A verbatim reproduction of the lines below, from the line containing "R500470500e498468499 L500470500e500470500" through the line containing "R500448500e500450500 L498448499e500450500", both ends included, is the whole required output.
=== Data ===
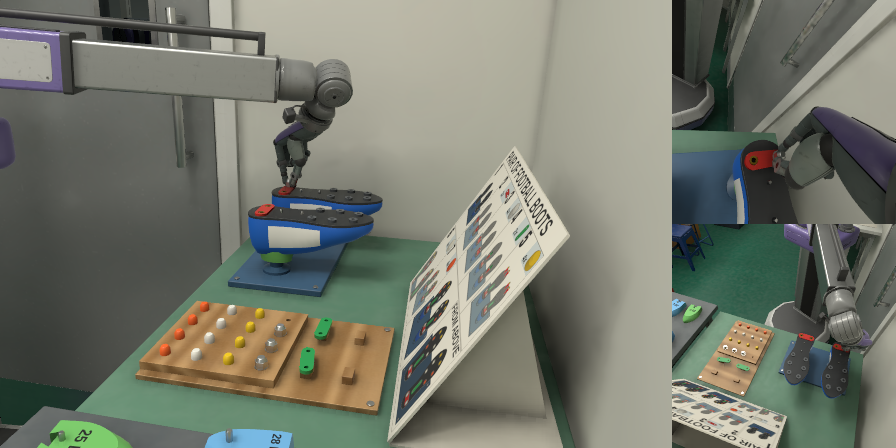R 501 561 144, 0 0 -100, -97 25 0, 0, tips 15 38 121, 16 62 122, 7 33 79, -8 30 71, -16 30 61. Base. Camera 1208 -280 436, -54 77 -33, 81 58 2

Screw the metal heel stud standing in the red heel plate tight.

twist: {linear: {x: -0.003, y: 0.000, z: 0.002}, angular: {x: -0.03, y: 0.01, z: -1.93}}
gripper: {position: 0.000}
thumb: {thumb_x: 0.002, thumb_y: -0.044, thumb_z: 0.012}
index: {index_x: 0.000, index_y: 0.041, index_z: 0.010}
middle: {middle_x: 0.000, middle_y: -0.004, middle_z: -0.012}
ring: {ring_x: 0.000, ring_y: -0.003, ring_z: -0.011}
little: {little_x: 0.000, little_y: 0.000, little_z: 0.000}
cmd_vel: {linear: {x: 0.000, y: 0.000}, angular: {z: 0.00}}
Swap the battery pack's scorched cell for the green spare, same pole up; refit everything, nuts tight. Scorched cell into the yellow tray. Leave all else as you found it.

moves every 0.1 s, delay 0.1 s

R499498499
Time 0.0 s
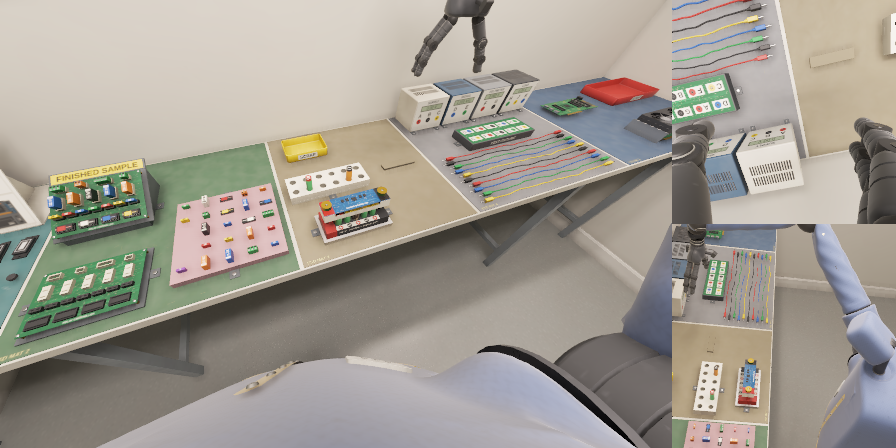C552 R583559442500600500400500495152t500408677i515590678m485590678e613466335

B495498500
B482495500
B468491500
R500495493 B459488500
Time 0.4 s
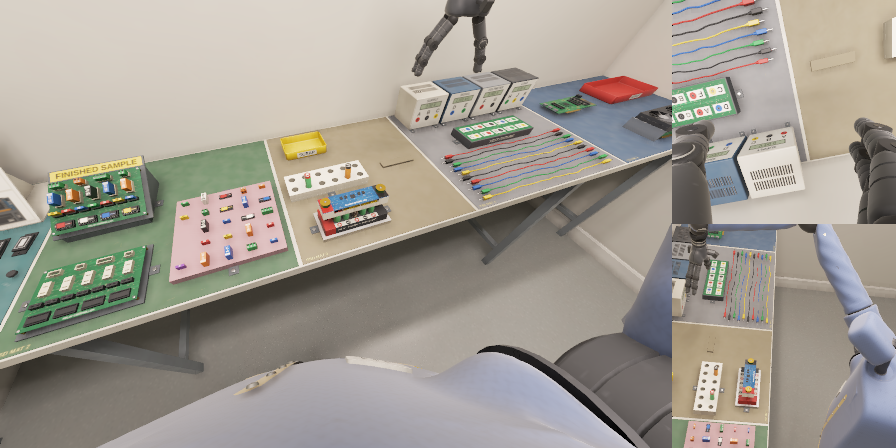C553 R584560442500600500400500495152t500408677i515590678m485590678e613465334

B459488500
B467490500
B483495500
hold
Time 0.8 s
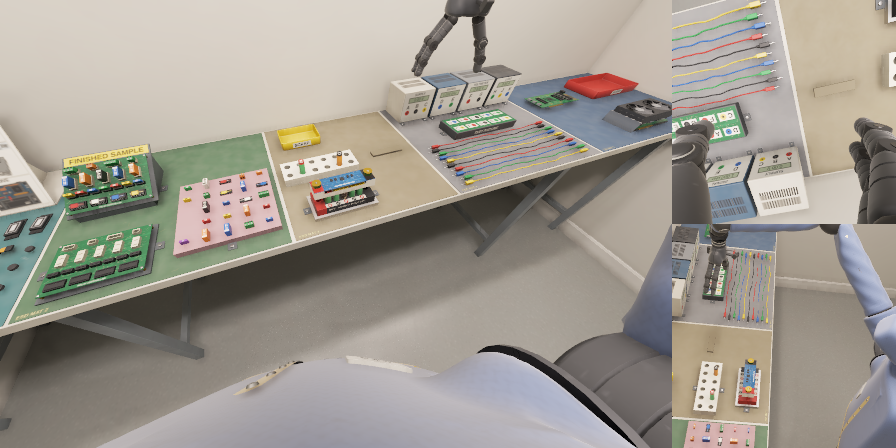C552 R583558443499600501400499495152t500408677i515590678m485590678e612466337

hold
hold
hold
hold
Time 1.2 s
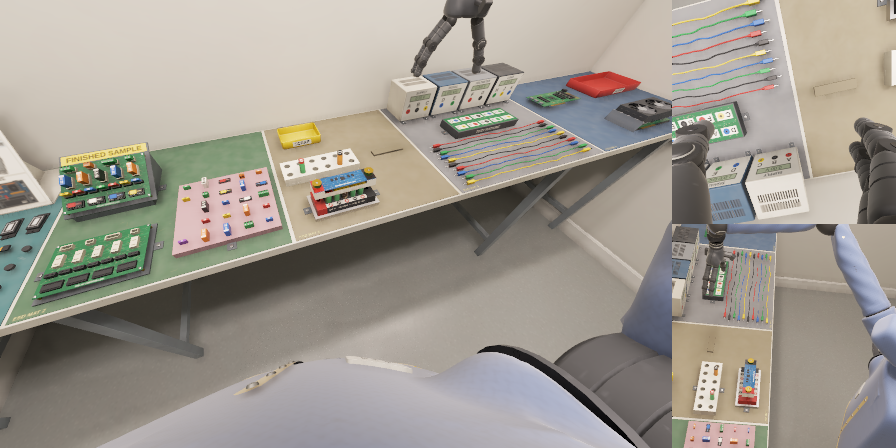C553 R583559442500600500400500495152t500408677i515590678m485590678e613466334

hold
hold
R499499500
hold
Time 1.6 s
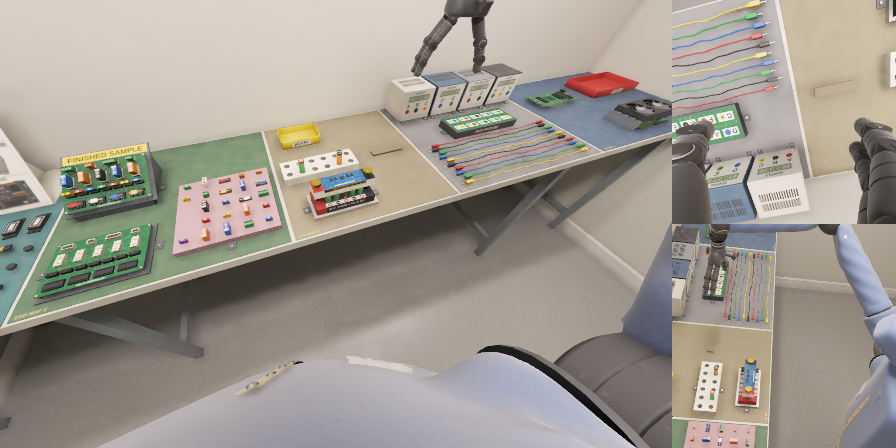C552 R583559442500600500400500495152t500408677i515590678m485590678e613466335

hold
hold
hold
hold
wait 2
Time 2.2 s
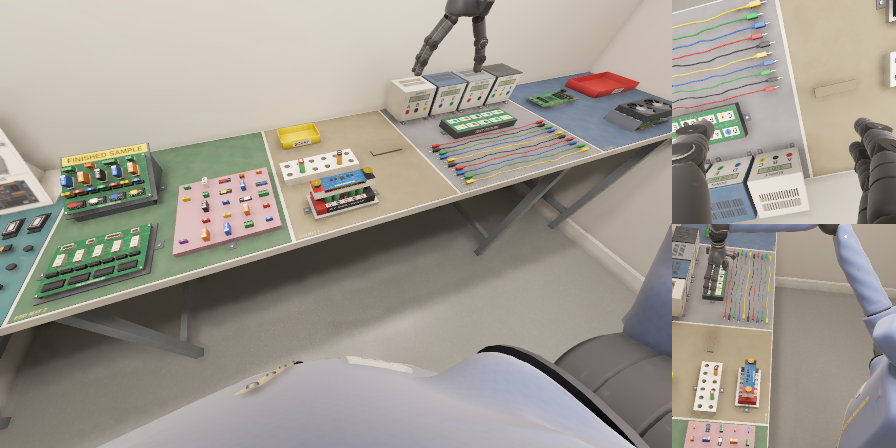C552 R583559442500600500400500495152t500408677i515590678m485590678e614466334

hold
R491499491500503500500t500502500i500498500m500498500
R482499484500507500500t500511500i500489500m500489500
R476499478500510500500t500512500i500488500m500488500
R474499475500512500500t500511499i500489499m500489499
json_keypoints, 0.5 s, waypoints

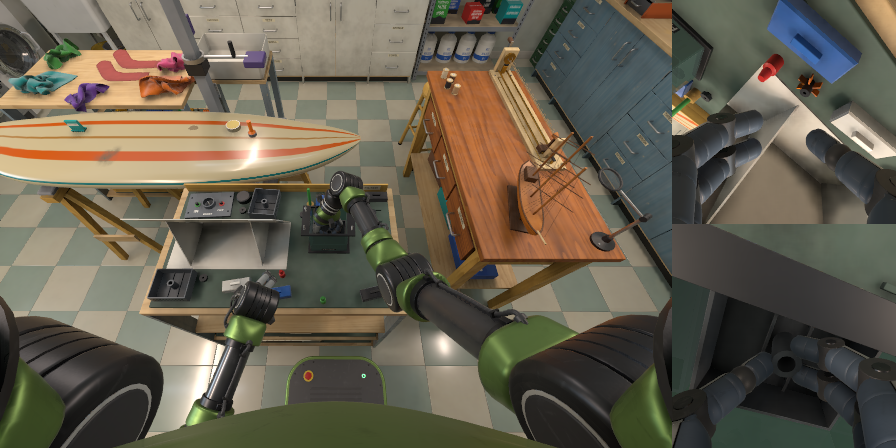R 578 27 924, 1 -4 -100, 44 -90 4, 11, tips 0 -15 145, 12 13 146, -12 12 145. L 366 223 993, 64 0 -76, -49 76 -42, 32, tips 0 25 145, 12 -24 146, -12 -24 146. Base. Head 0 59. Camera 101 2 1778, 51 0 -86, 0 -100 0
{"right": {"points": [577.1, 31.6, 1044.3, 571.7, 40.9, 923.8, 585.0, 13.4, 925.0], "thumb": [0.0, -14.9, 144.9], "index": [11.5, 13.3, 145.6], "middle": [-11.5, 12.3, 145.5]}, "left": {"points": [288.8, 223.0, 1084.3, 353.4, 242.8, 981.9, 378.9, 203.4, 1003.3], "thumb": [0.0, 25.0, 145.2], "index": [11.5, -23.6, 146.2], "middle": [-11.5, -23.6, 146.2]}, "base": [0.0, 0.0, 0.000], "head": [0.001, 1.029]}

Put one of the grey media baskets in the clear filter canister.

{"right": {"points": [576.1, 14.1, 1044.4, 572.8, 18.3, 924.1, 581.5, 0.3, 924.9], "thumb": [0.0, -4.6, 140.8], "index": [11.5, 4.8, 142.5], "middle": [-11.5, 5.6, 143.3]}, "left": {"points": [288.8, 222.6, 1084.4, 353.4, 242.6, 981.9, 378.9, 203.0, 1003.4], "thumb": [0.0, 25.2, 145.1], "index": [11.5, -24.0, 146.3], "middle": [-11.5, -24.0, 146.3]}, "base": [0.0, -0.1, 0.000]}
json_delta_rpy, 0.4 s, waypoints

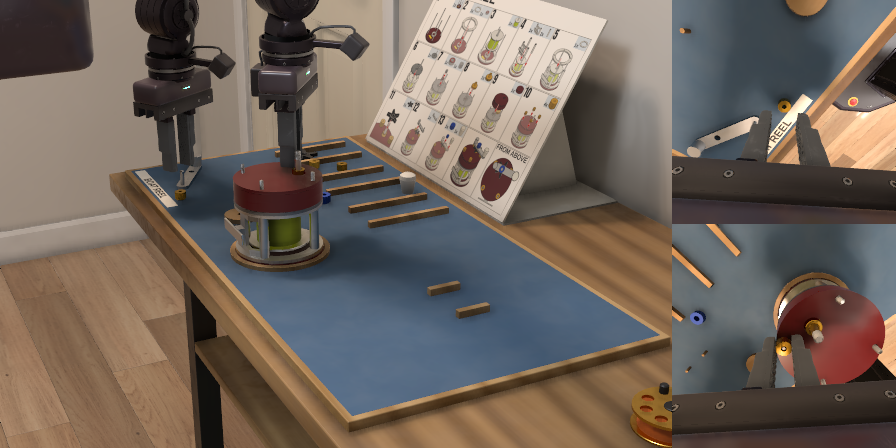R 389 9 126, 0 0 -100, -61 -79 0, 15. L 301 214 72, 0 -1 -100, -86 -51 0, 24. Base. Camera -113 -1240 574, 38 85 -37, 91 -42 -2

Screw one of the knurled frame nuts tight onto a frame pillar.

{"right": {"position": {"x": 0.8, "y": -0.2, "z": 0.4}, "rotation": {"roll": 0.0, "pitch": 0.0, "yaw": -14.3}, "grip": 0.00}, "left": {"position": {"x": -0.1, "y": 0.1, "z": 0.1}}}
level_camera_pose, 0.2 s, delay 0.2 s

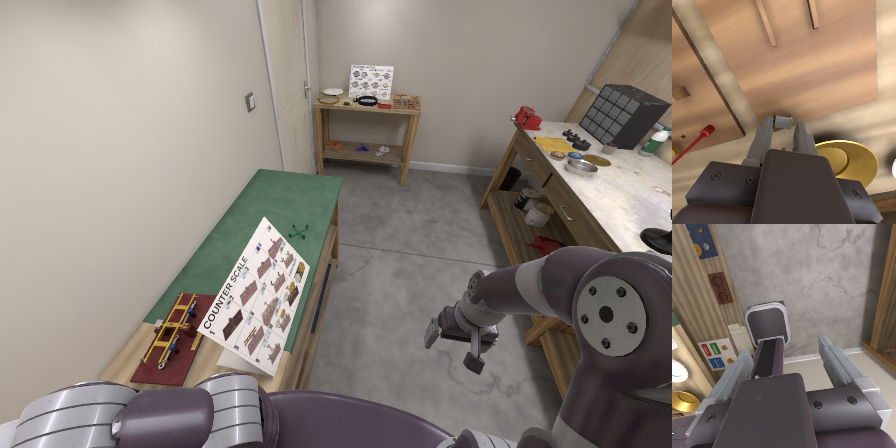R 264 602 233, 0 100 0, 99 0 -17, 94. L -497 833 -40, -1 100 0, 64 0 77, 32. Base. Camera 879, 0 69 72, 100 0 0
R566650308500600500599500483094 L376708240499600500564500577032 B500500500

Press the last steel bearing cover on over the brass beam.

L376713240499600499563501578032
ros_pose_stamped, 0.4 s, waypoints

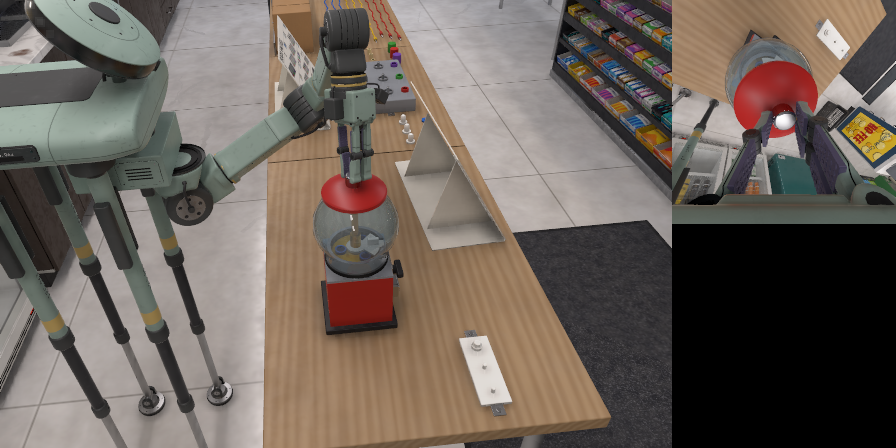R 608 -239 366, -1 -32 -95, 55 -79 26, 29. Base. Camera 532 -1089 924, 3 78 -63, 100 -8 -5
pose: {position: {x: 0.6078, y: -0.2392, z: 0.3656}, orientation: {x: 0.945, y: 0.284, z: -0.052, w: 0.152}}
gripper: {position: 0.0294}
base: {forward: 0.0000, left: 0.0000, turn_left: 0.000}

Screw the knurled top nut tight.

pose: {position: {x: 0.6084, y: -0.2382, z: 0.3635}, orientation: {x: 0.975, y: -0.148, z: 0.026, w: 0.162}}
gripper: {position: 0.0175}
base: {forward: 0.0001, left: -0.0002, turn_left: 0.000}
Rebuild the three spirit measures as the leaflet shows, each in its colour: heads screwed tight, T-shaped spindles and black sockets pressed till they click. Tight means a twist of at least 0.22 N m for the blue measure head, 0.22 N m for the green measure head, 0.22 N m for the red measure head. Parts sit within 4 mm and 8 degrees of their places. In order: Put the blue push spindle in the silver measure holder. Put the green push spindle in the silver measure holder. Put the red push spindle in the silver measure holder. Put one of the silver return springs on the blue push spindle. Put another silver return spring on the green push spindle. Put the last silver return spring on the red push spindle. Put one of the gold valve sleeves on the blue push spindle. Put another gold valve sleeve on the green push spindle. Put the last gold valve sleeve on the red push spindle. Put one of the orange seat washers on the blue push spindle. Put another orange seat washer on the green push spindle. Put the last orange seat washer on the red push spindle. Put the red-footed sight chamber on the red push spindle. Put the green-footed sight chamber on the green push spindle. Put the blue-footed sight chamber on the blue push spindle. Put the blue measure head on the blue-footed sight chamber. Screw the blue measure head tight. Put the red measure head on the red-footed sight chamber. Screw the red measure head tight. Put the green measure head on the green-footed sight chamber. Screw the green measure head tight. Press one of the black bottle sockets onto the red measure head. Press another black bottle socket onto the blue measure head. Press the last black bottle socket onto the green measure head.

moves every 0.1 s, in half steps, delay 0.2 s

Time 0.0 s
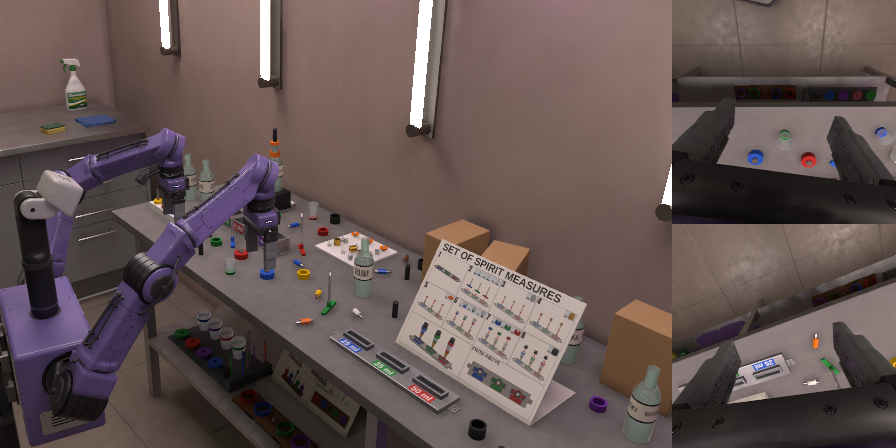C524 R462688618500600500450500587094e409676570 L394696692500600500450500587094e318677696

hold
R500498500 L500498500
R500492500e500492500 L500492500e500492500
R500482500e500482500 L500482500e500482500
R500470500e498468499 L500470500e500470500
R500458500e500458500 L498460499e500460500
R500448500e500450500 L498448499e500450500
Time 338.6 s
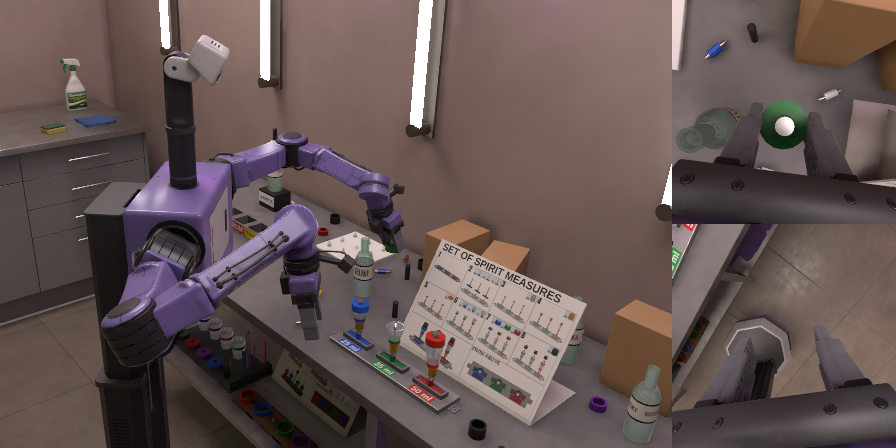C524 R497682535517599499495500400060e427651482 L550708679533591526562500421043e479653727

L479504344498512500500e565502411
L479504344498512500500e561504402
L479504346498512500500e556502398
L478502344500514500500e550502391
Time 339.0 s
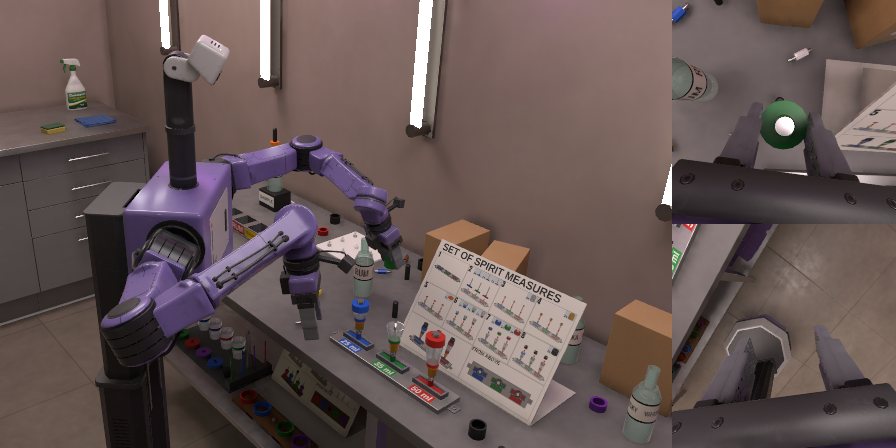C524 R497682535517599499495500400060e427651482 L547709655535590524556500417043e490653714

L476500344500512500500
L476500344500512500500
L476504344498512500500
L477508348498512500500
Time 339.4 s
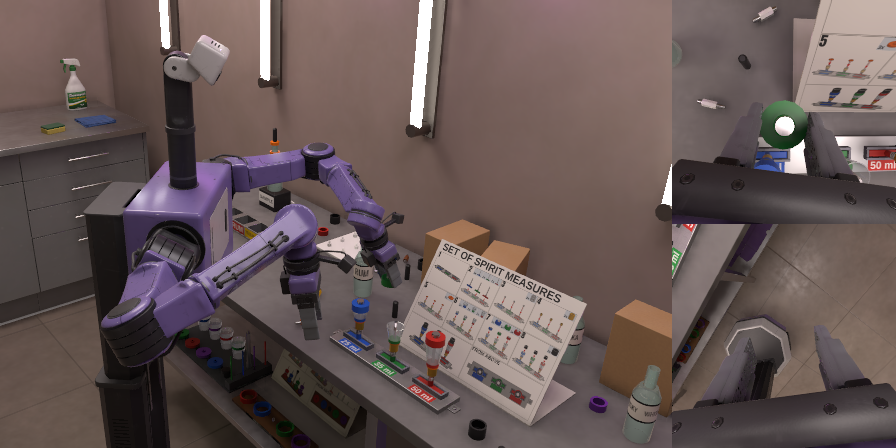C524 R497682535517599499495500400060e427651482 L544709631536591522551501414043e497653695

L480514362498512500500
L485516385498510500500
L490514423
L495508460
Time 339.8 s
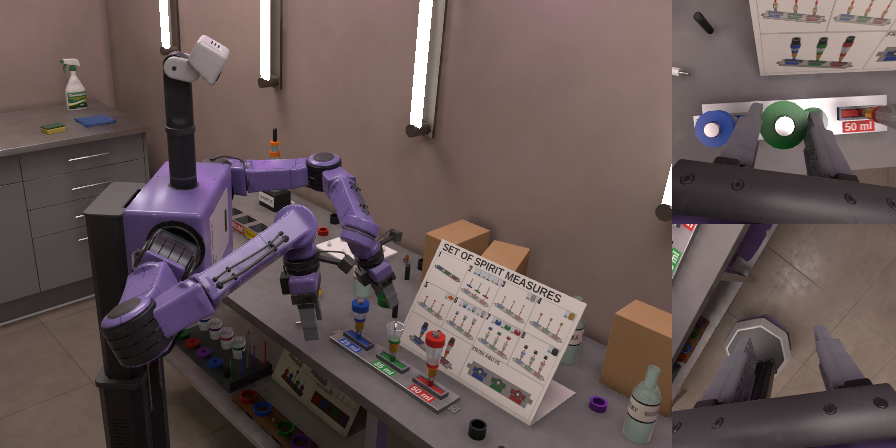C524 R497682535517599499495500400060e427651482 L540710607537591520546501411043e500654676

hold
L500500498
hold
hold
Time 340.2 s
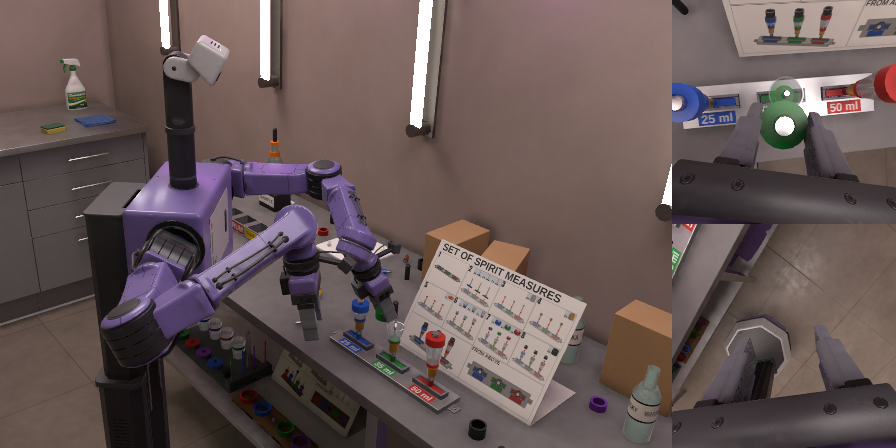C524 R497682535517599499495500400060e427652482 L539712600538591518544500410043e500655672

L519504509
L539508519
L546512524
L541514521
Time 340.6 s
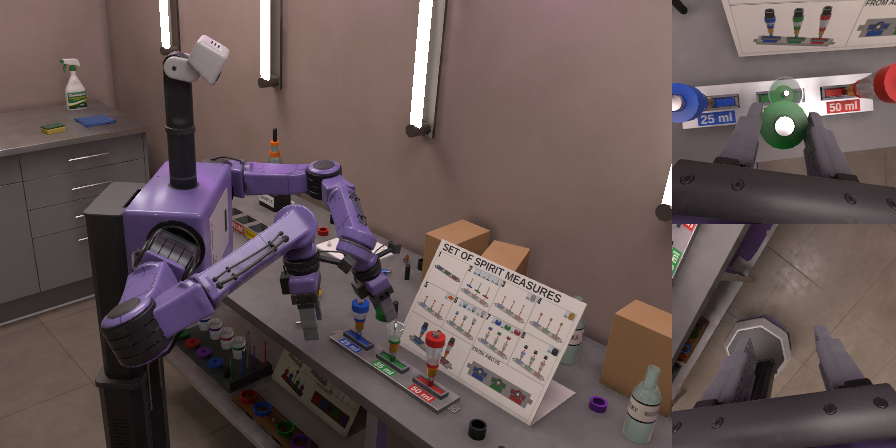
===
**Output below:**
R500470500e498468499 L500470500e500470500
R500458500e500458500 L498460499e500460500
R500448500e500450500 L498448499e500450500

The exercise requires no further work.